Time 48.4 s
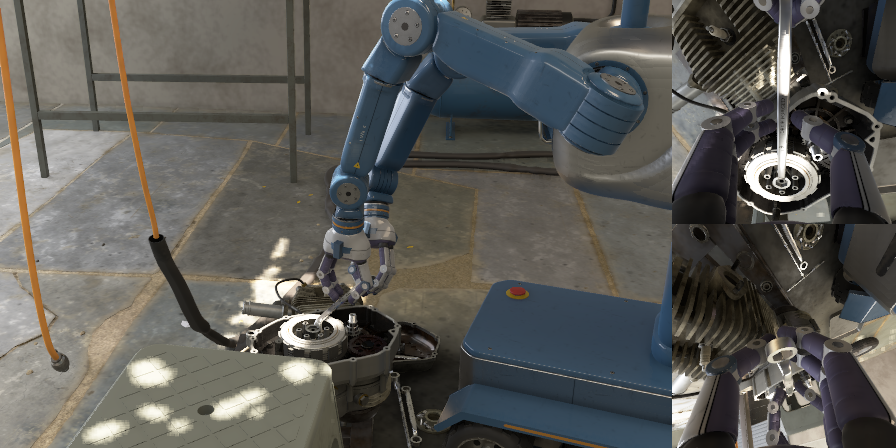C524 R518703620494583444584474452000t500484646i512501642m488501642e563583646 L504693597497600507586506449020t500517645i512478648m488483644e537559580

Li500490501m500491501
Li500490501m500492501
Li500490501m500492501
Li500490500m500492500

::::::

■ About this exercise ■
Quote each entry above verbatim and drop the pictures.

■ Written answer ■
Time 48.4 s
C524 R518703620494583444584474452000t500484646i512501642m488501642e563583646 L504693597497600507586506449020t500517645i512478648m488483644e537559580

Li500490501m500491501
Li500490501m500492501
Li500490501m500492501
Li500490500m500492500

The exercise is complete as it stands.